As for FY 2021, Amtrak received $2.8 billion of which $1.3 billion is for the national network and state-supported corridor services.
That is not much more than the $2 billion the passenger carrier sought back in February before the pandemic began and well short of the $4.9 billion for FY2021 that it sought last October.
The legislation contained a policy rider expressing the sense of Congress that Amtrak is to operate long-distance routes in order to provide connectivity throughout the intercity passenger carrier’s network and provide transportation to rural areas.
That is far from being a mandate to restore daily operation to trains that shifted to less-than-daily operation, primarily tri-weekly, last October and July.
The rail passenger advocacy community may be united in believing that less-than-daily long distance trains are a bad idea, but Amtrak management is doing it anyway.
The downsides of less-than-daily service have received a lot of ink and bandwidth from railroad trade publication and railfan magazines, but that hasn’t moved the needle of Amtrak management’s behavior much if at all.
Amtrak has shown some sensitivity to the accusation that reducing long-distance trains to less-than-daily service is part of a larger plot to eliminate those trains.
In interviews and congressional testimony Flynn has tried to frame the service cuts as a temporary response to plunging ridership triggered by the COVID-19 pandemic that has also devastated ridership of airlines and buses.
He and Amtrak Chairman Anthony Coscia have sought to underscore that Amtrak is committed to having a national network.
That is not necessarily a commitment to operating that network at the same level of service that existed at the beginning of 2020 or even operating that network in perpetuity.
Flynn’s most recent statement about the latest emergency aid said nothing about when daily service will return to long-distance routes.
He told Congress in October that daily service might be restored in May “when financially possible.” That is hardly an ironclad promise.
In looking back at the fight over the past few months over rail passenger service cuts a couple of conclusions come to mind.
First, without public funding there are not going to be passenger trains of any kind.
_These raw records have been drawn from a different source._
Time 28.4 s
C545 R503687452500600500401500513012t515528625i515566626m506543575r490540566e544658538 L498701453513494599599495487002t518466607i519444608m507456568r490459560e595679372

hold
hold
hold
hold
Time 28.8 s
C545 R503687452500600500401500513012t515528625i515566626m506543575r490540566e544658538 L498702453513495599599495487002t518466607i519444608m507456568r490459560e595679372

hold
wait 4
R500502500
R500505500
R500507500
That particularly has been illustrated by the service cuts in state-supported corridor service.
The Chicago-Detroit corridor went from three trains a day to one, which reduced service to the lowest level it has been in the nearly 50 years of Amtrak operation.
Other corridors that had multiple daily frequencies saw service cuts as well and a few state-supported corridors that were suspended have yet to resume operations.
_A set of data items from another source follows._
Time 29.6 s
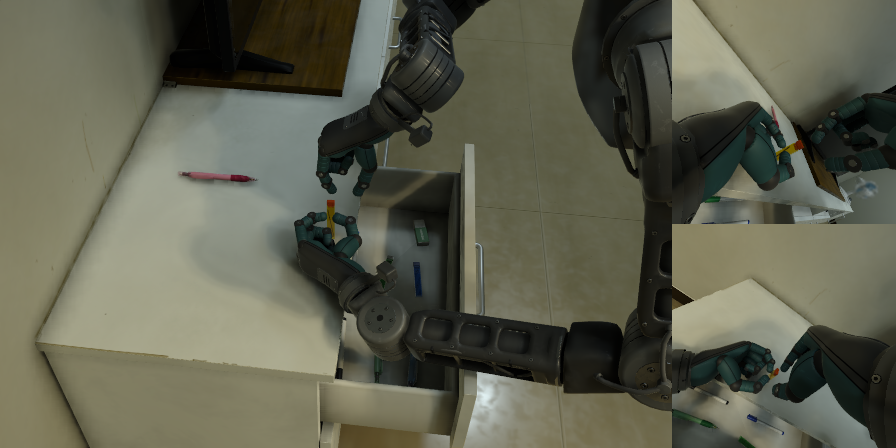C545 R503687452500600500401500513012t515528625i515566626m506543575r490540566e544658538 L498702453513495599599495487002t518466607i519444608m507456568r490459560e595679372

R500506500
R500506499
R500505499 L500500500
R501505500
Second, passenger train advocates continue to lack the political clout needed to realize their visions of an expansive intercity passenger rail network.
Advocates have done well at keeping Amtrak funding at a suitable level to maintain a skeletal level of intercity rail passenger service but have failed to prevent Amtrak and its state partners from making service cuts when ridership and revenue plunged during the pandemic.
Congress has not shown a willingness to unlock the federal piggy bank to open-ended levels of financial support for intercity rail passenger service.
Getting intercity rail passenger service back to where it was in early 2020 is going to be a long, hard slog.
The end of the pandemic may be in sight, but it might take much longer to get there than many want to believe.
Although it seems likely that significant numbers of people will want to travel again, airline industry observers have talked about a four-year time frame to get air service travel back to where it was before the pandemic took hold.
It is not unrealistic to think intercity rail service might be operating under a similar time frame.
It may be that pent up demand will move that up slightly in the next year or two but that is going to hinge on how quickly the economy grows and how soon larger numbers of people feel confident that traveling and unfettered social interaction are safe again.